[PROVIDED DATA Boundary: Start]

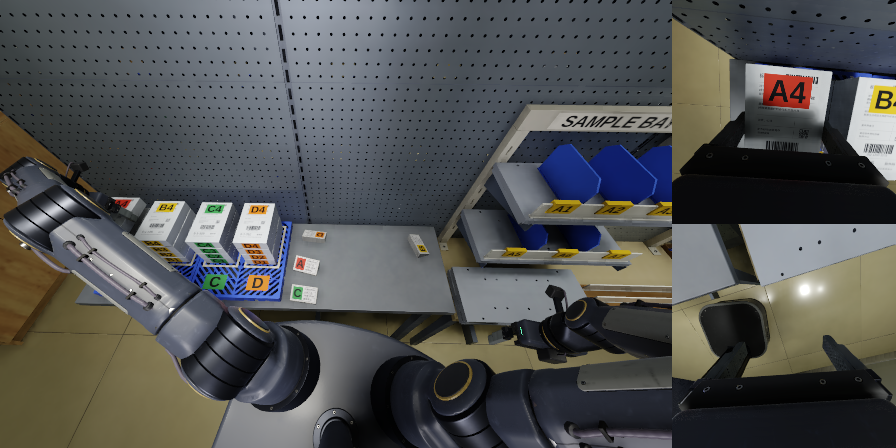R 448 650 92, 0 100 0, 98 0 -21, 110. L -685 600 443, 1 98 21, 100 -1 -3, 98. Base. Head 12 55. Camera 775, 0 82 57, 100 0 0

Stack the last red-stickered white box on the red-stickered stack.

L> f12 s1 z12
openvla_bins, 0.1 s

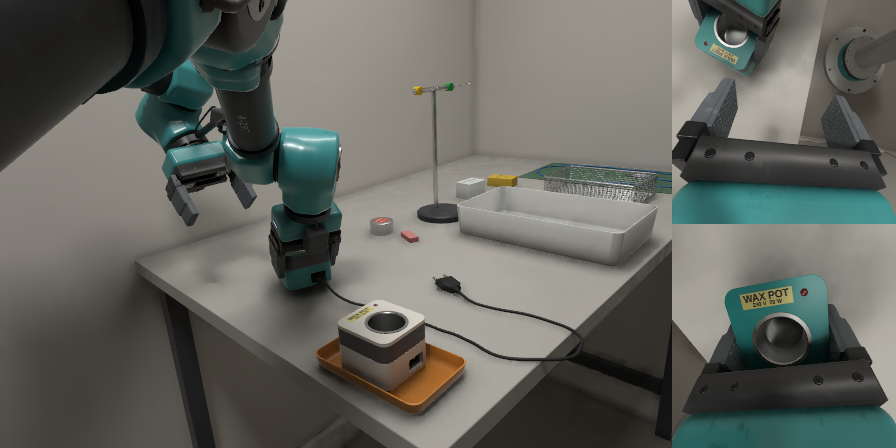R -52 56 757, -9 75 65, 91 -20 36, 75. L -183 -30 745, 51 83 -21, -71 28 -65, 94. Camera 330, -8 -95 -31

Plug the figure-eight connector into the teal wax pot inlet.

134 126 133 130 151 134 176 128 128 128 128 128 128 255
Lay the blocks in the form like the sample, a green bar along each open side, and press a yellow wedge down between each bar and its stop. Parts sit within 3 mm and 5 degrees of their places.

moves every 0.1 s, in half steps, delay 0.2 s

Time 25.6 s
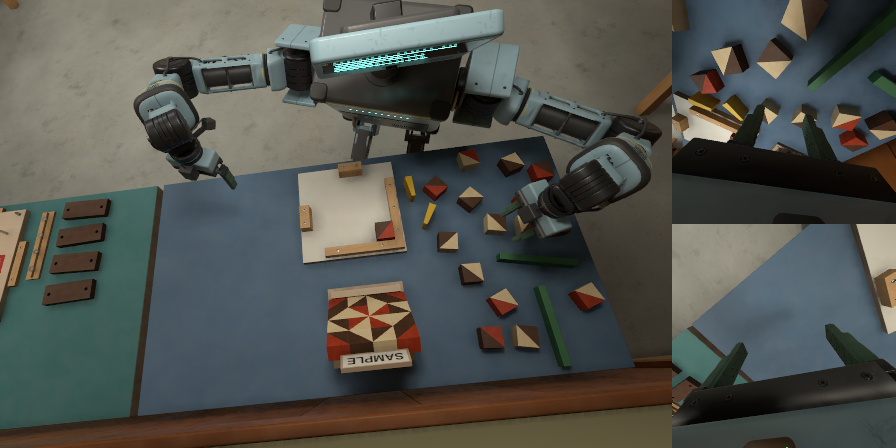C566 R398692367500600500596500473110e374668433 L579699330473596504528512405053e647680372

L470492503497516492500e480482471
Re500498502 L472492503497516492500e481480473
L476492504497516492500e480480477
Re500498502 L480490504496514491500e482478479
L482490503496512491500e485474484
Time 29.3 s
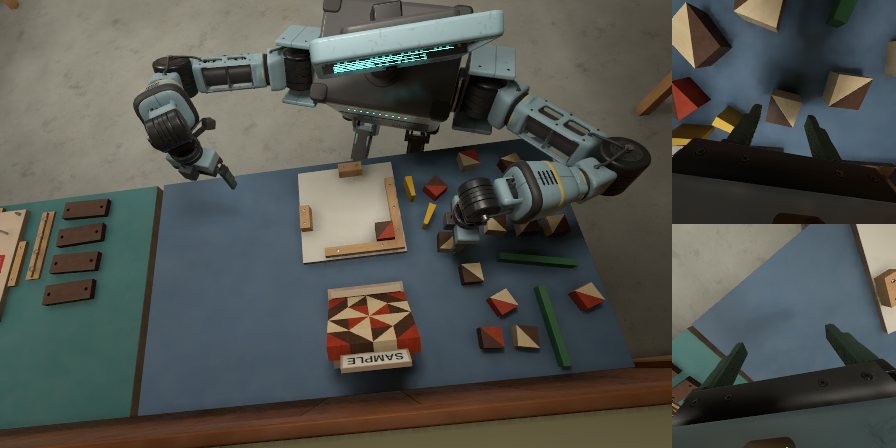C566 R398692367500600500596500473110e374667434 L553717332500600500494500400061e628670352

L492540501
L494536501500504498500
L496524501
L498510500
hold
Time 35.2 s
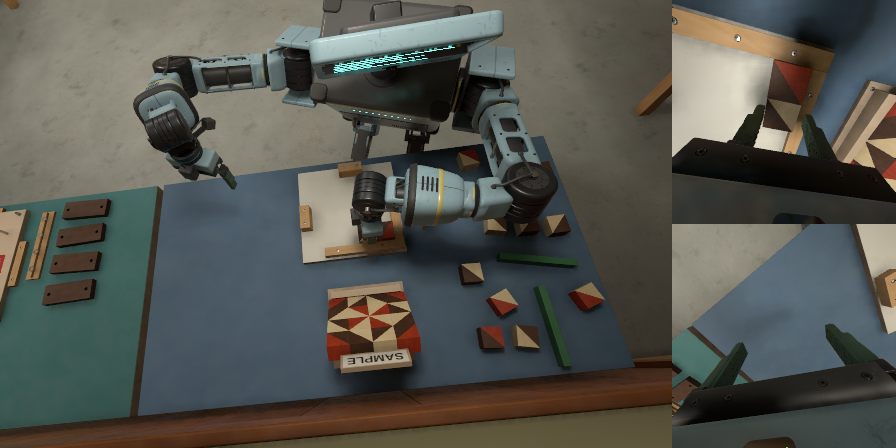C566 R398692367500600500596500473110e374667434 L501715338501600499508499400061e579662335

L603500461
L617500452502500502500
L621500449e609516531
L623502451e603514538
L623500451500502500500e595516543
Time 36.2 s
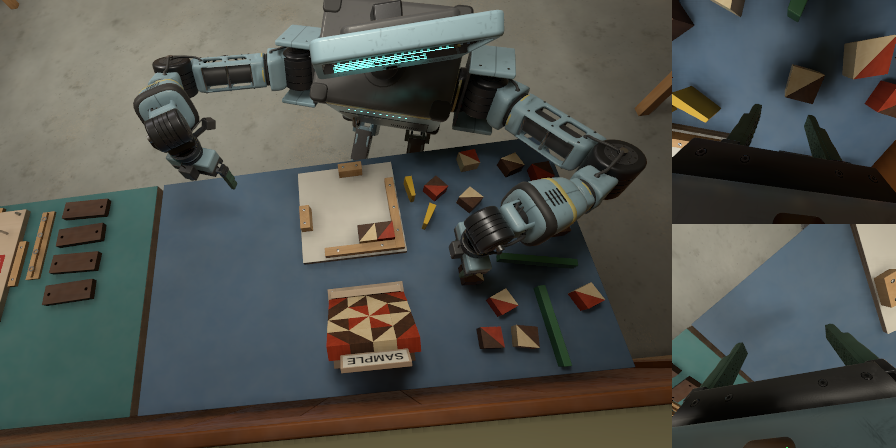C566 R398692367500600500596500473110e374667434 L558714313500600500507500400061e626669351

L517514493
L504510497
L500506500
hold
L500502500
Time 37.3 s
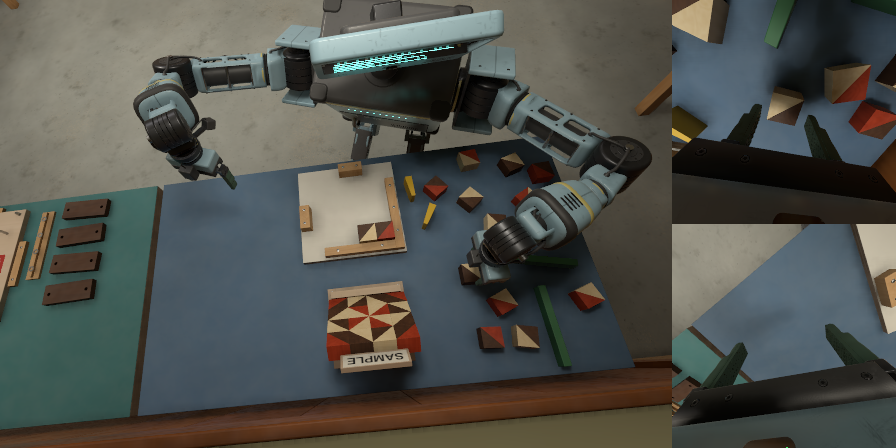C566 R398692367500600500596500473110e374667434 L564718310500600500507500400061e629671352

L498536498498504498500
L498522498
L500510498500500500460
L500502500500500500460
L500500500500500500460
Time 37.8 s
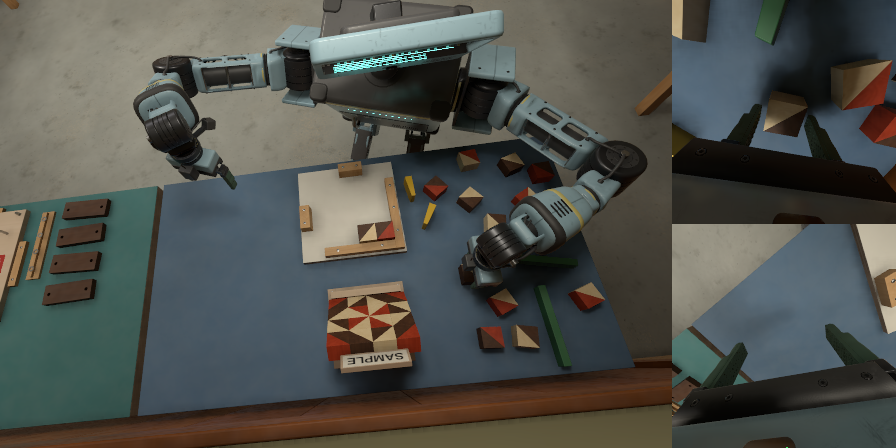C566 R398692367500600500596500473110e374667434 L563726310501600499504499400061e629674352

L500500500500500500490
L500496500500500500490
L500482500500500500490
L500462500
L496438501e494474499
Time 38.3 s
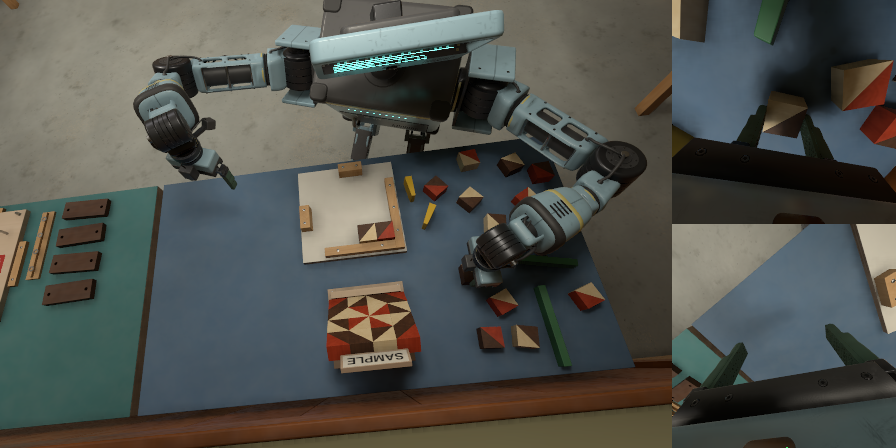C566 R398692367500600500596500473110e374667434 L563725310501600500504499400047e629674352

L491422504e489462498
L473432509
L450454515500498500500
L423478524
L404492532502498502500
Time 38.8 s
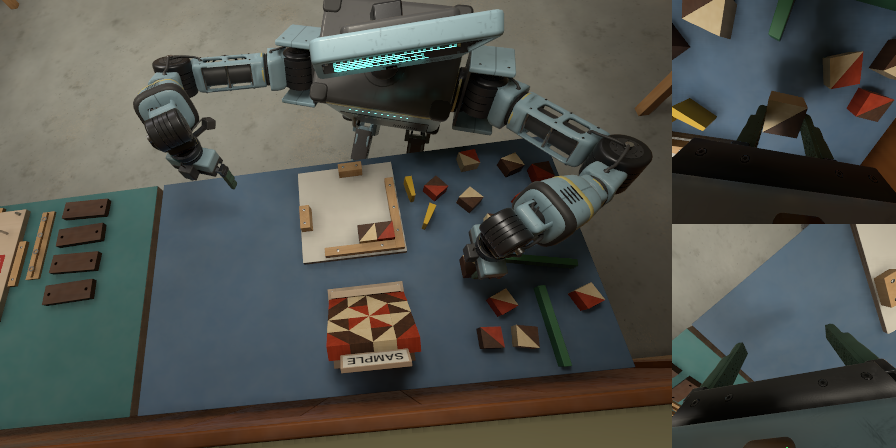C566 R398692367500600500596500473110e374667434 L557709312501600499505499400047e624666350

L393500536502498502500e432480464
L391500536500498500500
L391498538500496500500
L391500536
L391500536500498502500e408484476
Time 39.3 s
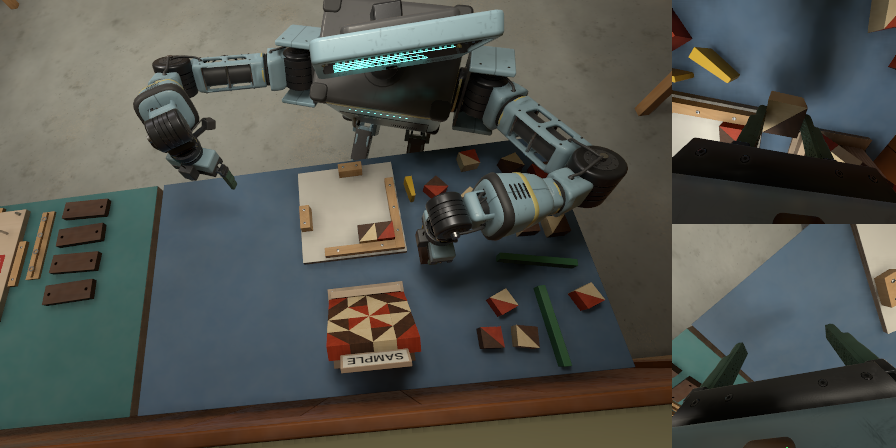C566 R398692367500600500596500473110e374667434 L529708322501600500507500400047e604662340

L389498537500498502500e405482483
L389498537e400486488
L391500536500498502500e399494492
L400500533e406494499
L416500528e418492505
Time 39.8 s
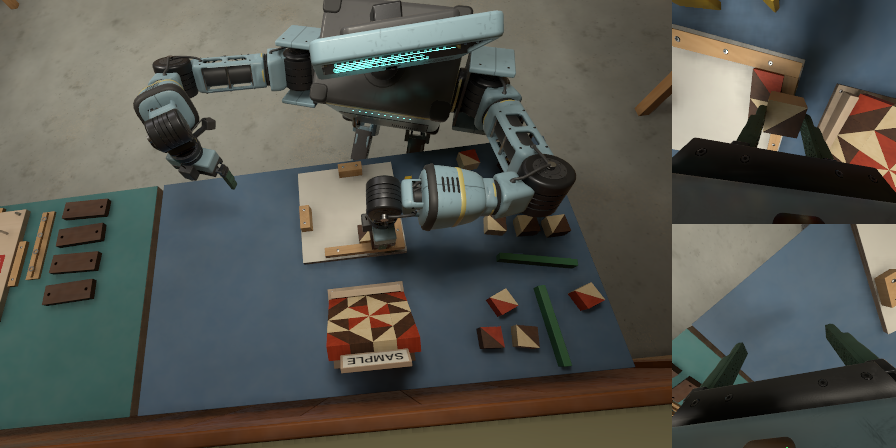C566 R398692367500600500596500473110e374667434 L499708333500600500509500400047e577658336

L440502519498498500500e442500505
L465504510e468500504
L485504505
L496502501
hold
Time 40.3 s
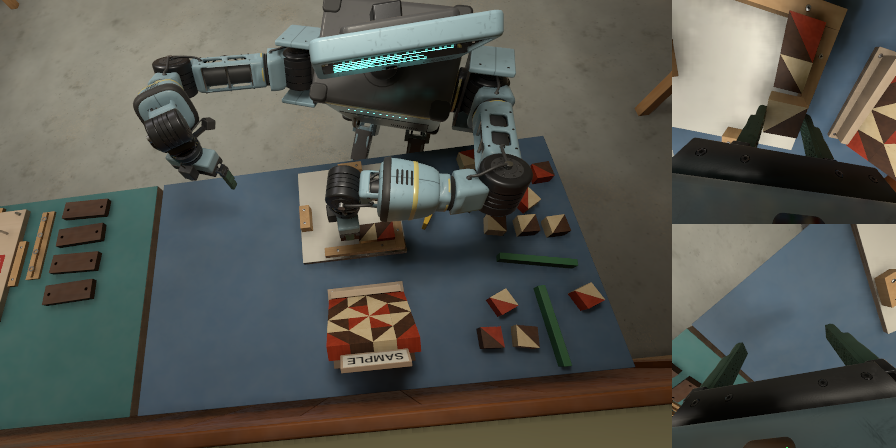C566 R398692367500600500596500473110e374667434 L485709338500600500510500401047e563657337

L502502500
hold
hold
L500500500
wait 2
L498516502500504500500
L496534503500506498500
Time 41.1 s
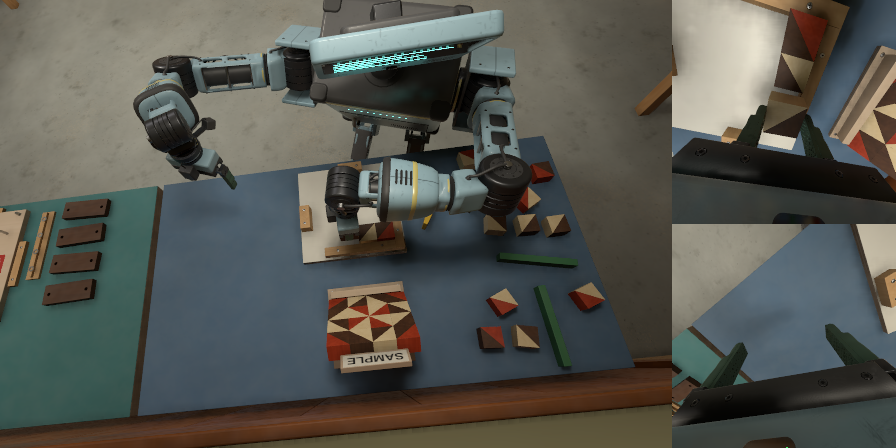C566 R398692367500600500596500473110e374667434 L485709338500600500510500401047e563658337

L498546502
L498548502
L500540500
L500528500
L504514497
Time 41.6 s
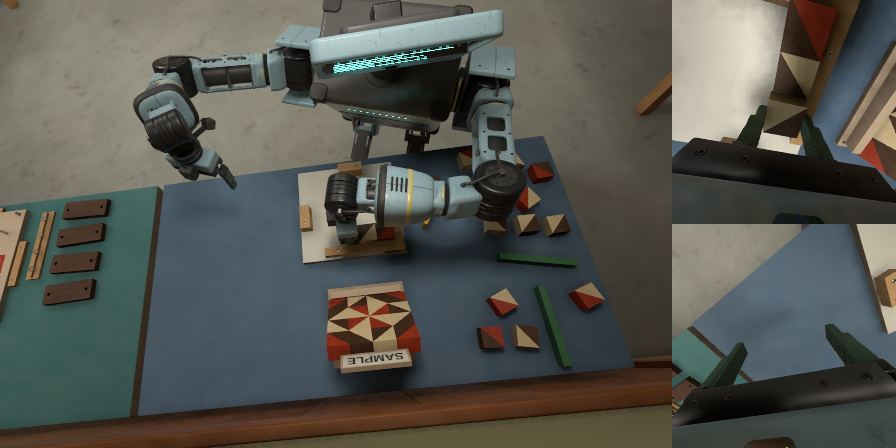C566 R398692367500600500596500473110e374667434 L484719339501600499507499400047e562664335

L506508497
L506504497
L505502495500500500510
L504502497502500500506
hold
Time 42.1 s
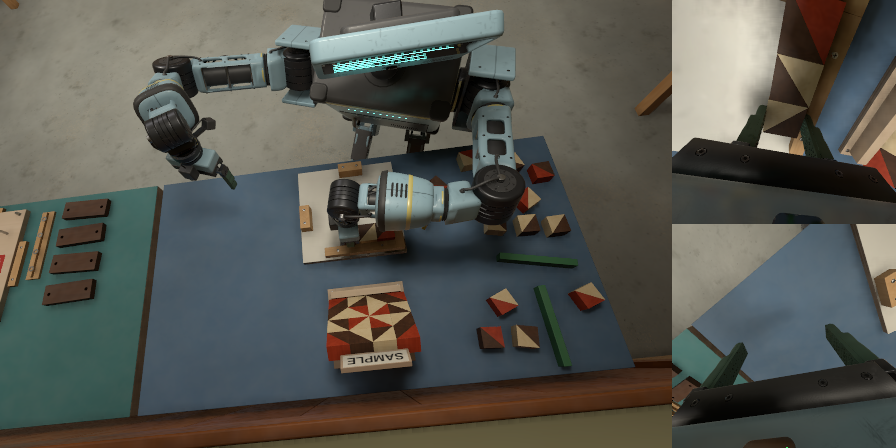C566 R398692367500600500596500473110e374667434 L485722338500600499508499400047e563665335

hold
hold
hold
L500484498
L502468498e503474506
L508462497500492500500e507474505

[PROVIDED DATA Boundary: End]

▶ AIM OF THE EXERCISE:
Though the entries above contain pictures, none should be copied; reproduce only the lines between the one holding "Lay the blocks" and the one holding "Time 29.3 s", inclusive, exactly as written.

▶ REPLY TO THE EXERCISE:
Lay the blocks in the form like the sample, a green bar along each open side, and press a yellow wedge down between each bar and its stop. Parts sit within 3 mm and 5 degrees of their places.

moves every 0.1 s, in half steps, delay 0.2 s

Time 25.6 s
C566 R398692367500600500596500473110e374668433 L579699330473596504528512405053e647680372

L470492503497516492500e480482471
Re500498502 L472492503497516492500e481480473
L476492504497516492500e480480477
Re500498502 L480490504496514491500e482478479
L482490503496512491500e485474484
Time 29.3 s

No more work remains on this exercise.